I've been reading up on data snooping, and how it can mean the in-sample error does not provide a good approximation of the out-of-sample error.
Suppose we are given a data set $(x_1,y_1),(x_2,y_2),...,(x_n,y_n)$, which we plot, and observe what appears to be a quadratic relationship between the variables. So we make the assumption that $$ y_i = \beta_0 + \beta_1 x_i + \beta_2 x_i^2 + \varepsilon, $$ where $\varepsilon$ is a variable representing noise.
Isn't this data snooping? We have let the data affect our model. So what implications does this have for the coefficients $\beta_0,\beta_1,\beta_2$ that we find; can they be considered reliable for making future predictions with different input variables?

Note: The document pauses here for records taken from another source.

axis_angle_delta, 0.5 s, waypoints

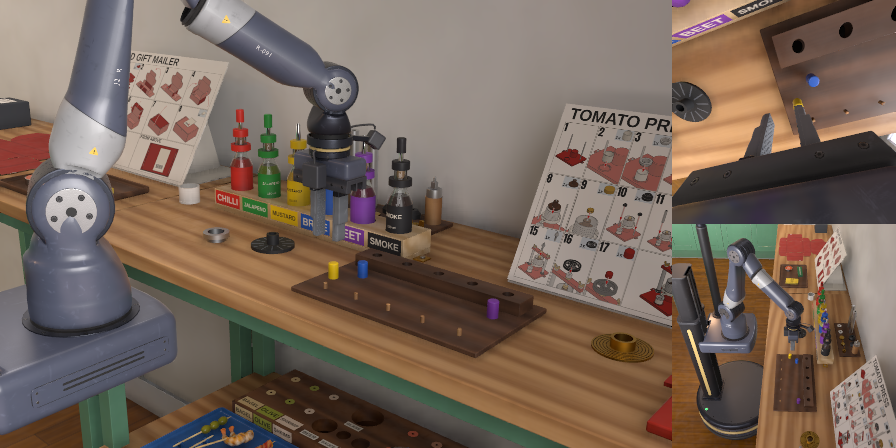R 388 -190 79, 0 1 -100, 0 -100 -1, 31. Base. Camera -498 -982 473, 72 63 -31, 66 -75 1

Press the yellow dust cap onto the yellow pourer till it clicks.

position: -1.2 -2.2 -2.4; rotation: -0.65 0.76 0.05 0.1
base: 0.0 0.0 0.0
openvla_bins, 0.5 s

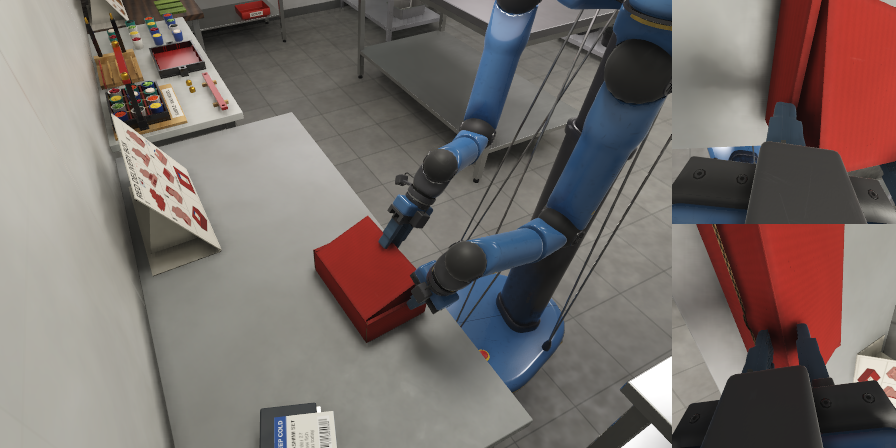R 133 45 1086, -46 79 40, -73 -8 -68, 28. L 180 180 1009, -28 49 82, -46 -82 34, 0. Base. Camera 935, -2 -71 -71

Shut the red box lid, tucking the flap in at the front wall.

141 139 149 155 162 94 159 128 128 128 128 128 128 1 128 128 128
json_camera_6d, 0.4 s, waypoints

I ask because there are countless notes/articles/books/etc.. on regression where they recommend looking at the data and then choosing a model that looks like it will fit well with the data. For example, here the author has some data, tries a linear model, and upon finding it unsatisfactory, he moves to a quadratic model which better fits the data. Similarly, here, people are discussing log transformations and the original poster is given the following advice:
If there is no theory to guide you, graphical exploration of the relationship between the variables, or looking at fitted vs observed plots both ways will tell you which model is appropriate.
So when we base our model on an observation of the plotted data, is this data snooping or not? If it isn't, then could someone give an explanation why this isn't data snooping?
If it is data snooping, then:
- What are the consequences of this on the out-of-sample performance?
- What should we do to avoid/overcome the data snooping issue in a regression model so that we will have good out-of-sample performance?